Did I learn anything of value in spending so many hours over so many years practicing, playing, thinking, stressing and dreaming about sports?  Yes.

First, I learned that the adage about “You can do anything you want, if you want to badly enough” is not true.  There is a small fact called talent.  When I was in Junior High, I wanted to be a high jumper, and I built a pit in the empty lot next door and made the bar, etc.  I practiced diligently for a long time, but while I had desire and determination, I did not have any “hops” or technique.  I was one of the worst high jumpers in the city. 

Today, someone in High School at 185 lbs and 66 inches and with a 5.2 40 time will never be an Alabama Linebacker. 

However, I did find three sports where I had some “talent” or something like that, although it took me many years to find them. I was short, slow, and skinny, with no track/field, swimming, skiing, or skating abilities. All I had was a fast first step, quick hands, and good eyes.  Which sports worked?
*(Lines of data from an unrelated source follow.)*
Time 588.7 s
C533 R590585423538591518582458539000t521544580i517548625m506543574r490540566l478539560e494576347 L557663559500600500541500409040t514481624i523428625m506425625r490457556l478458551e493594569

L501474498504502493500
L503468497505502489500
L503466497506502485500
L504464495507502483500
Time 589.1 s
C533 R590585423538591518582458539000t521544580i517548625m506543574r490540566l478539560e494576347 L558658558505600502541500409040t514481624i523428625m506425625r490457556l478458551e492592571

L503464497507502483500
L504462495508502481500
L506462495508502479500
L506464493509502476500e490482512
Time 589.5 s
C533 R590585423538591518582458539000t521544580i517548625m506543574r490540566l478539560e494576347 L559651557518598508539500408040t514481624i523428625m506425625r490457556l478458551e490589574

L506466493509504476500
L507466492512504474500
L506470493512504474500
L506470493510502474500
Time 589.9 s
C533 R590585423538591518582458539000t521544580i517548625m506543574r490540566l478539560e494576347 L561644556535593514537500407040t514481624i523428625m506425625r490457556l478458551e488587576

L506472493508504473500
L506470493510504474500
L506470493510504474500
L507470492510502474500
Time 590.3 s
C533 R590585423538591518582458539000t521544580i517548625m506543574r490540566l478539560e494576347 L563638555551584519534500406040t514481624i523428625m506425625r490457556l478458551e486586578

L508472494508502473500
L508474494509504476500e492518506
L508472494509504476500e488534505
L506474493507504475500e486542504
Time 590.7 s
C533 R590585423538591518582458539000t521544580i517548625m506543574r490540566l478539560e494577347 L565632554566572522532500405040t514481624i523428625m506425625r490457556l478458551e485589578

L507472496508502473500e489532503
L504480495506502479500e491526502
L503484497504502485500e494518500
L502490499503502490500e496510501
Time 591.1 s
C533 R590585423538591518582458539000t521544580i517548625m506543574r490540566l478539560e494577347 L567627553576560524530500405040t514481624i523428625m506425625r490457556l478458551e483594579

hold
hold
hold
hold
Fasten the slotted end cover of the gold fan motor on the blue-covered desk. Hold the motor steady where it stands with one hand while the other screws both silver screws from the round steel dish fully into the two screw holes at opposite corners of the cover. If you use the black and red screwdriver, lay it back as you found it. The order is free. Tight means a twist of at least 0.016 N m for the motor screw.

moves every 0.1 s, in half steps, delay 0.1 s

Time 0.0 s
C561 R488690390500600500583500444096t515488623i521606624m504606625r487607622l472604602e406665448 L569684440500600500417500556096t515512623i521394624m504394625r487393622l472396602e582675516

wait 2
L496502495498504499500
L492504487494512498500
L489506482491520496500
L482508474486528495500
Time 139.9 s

Tennis, Roundball, and Volleyball.

The Value of Discipline

Then, I learned you better be disciplined enough to practice intelligently, plan, and be ready when any opportunity arises, be focused and seize that opportunity by the throat.  Did anything translate into business?  One major factor:  This month’s Success Magazine stresses that you have to be able to fail many times and pick yourself up and start all over again.  Be involved in athletics and you will learn how to fail, because you will fail many times.  You learn more from a loss than you do from a win.

The Value of Details

Also, I learned to pay attention to detail. I lost a championship Little League game in extra innings (and we really wanted that game) because I had a young player sacrifice with runners on first and second. I didn’t notice that the other team had made a pitching change. They brought in Mike a left hander and replaced Dale their right hander. I should have stressed to my young player to bunt up the first base line, but he laid down a great bunt down the third base line. Mike Schaof of the Pirates made an outstanding play and got our runner at third with his easy throw. BTW, that was 48 years ago.

Anything else; One minor point that I have carried with me.  Be on time. If you are over ten minutes late for a tennis match you will not be playing and on most good teams if you are not there at least 15 minutes early, you are late.

Finally, prioritize as you can’t do everything, so do the most important first.  Good luck and always have fun in athletics, it is not a job, it is a sport.